Redis keys are binary safe, this means that you can use any binary sequence as key, from a string like “foo” to the content of a JPEG file. The empty string is also a valid key. The maximum allowed key size is 512 MB.
A few rules:
- very long keys are not a good idea
- very short keys are not a good idea
- try to stick with a schema
Key Expiration
Key expiration lets you set a timeout for a key, also known as “time to live”, or “TTL”. When the time to live elapses, the key is automatically destroyed.
Key expiration can be set both using seconds or milliseconds precision. However, the expire time resolution is always 1 millisecond. Information about expires are replicated and persisted on disk, the time virtually passes when your Redis server remains stopped (this means that Redis saves the date at which a key will expire).
Keys in a Redis database are stored in a hash table (the keyspace), and they point to the related data structure. We don’t save the TTL value in the key, because in those cases where the expiration is not required (especially when Redis is not used as a cache), there would be a memory overhead. Because of this, the TTL for volatile keys is stored in a secondary hash table, usually smaller than the main dictionary. This secondary hash table stores the pointer to the key, and the key points to the TTL value. The expiration mechanism works as follows:
- passive expiration, when a key is accessed, Redis checks if the key exists and if it is expired. If expired, the key is removed and nil returned. However, this is not enough, because there may exist keys that are no longer accessed by clients.
- active expiration, this happens by random sampling. Keys are not sorted by expiration time and the strategy to find a suitable candidate for expiration is sampling the secondary hash table.

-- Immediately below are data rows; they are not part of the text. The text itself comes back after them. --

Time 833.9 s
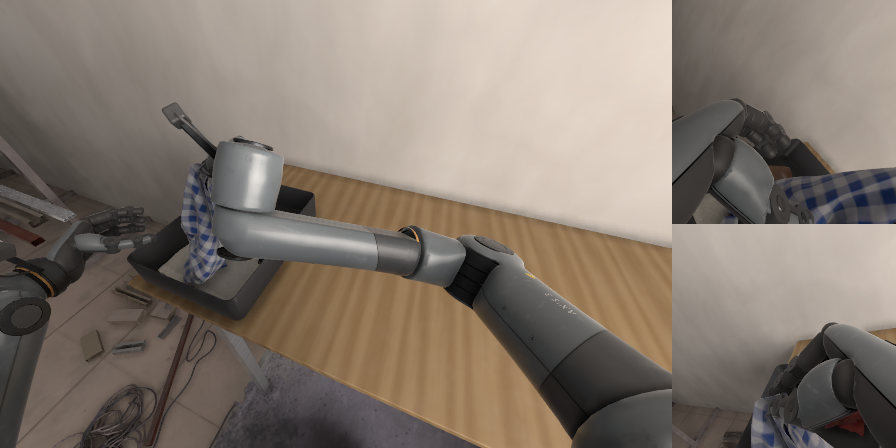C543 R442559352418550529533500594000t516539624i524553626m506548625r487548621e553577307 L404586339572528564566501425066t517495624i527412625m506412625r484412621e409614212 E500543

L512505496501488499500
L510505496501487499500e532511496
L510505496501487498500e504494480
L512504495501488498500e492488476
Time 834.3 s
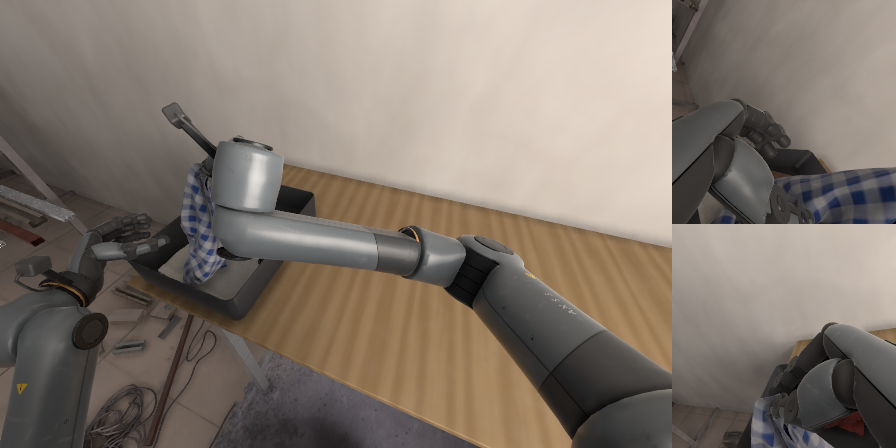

The original approach, (before Redis 6) was simply to remove those keys sampled by an algorithm and with expired TTL. The problem with this approach is that as the loop of sampling and deleting the keys progresses, it reaches fewer keys having an expired TTL, which is resource-intensive and does not produce a relevant number of evictions, causing the random sampling to waste CPU cycles. Because of this, the algorithm would stop sampling when the good candidates for eviction fell below a configurable threshold, set to the default of 25%. Meaning that in the worst case, 25% of the keys may be logically expired but still using memory.
An improvement has been added to Redis 6 to reduce the amount of hidden memory, that is, the memory allocated for expired keys that the previous implementation would not deallocate. The improvement consists of the introduction of a radix tree in addition to the secondary hash. With the introduction of the radix tree, the information about expiration times of the samples is capitalized and achieves a reduction of hidden memory allocated. This solution helps drop the 25% hidden keys without big design changes and also reduces the amount of used memory.
Refer to the Redis configuration file to learn more about the configuration of this algorithm using the paramter active-expire-effort, which configures the tolerance to the expired keys still present in the system. As a general rule, when sizing a system in which keys have a TTL set, hidden memory must be taken into account and memory pressure tested accordingly.
why does my replica have a different number of keys its master instance?
If you use keys with limited time to live this is normal behavior. This is what happens:
- the primary generates an RDB file on the first synchronization with the replica
- the RDB file will not include keys already expired in the primary but which are still in memory
- these keys are still in memory of the Redis primary, even if logically expired. While these keys are not logically part of the dataset, they are accounted for in the INFO output and in the DBSIZE command
- when the replica reads the RDB file generated by the primary, this set of keys will not be loaded
Because of this, it’s common for users with many expired keys to see fewer keys in the replicas. However, logically, the primary and replica will have the same content.